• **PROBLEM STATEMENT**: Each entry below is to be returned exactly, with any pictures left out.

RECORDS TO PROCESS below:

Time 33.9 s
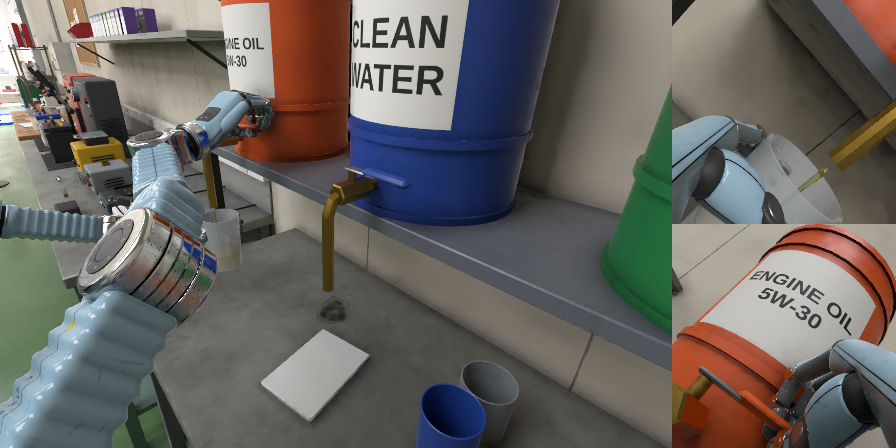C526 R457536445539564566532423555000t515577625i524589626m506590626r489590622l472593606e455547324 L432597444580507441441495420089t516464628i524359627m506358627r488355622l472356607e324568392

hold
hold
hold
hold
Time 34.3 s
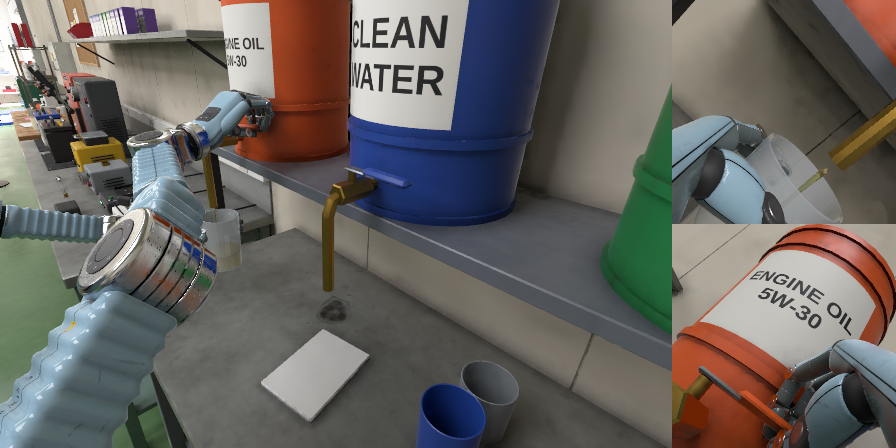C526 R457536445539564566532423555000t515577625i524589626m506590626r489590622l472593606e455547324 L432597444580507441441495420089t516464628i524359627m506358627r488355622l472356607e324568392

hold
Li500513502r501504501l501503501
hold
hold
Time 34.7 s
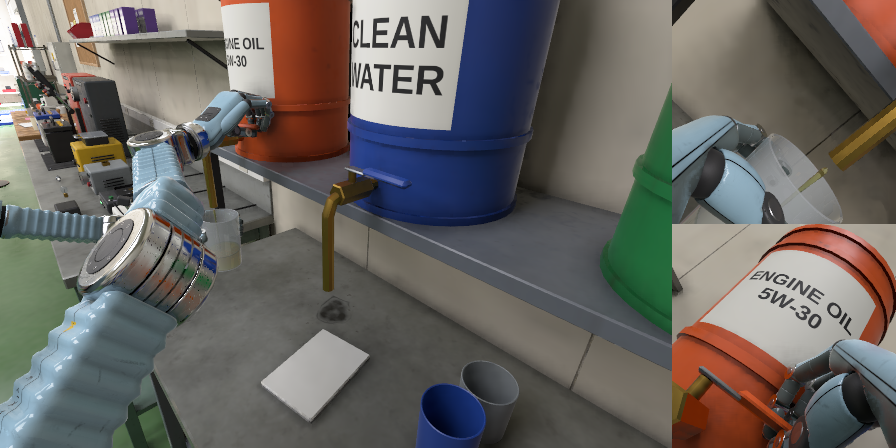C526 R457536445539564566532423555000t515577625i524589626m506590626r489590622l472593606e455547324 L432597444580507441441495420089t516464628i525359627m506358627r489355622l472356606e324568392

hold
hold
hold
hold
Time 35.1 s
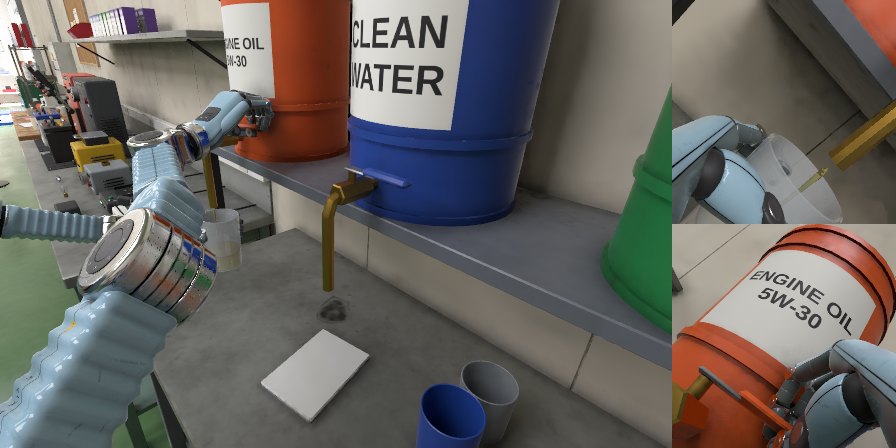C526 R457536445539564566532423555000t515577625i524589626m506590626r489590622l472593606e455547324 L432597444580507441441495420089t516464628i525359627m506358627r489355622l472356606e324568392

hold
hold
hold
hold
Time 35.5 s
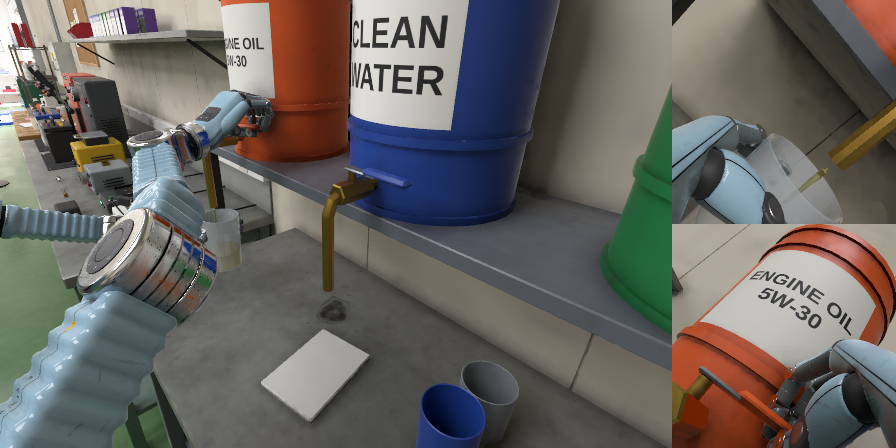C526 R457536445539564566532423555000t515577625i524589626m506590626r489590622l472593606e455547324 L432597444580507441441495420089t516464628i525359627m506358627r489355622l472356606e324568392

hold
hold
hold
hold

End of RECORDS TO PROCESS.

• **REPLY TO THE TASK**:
Time 33.9 s
C526 R457536445539564566532423555000t515577625i524589626m506590626r489590622l472593606e455547324 L432597444580507441441495420089t516464628i524359627m506358627r488355622l472356607e324568392

hold
hold
hold
hold
Time 34.3 s
C526 R457536445539564566532423555000t515577625i524589626m506590626r489590622l472593606e455547324 L432597444580507441441495420089t516464628i524359627m506358627r488355622l472356607e324568392

hold
Li500513502r501504501l501503501
hold
hold
Time 34.7 s
C526 R457536445539564566532423555000t515577625i524589626m506590626r489590622l472593606e455547324 L432597444580507441441495420089t516464628i525359627m506358627r489355622l472356606e324568392

hold
hold
hold
hold
Time 35.1 s
C526 R457536445539564566532423555000t515577625i524589626m506590626r489590622l472593606e455547324 L432597444580507441441495420089t516464628i525359627m506358627r489355622l472356606e324568392

hold
hold
hold
hold
Time 35.5 s
C526 R457536445539564566532423555000t515577625i524589626m506590626r489590622l472593606e455547324 L432597444580507441441495420089t516464628i525359627m506358627r489355622l472356606e324568392

hold
hold
hold
hold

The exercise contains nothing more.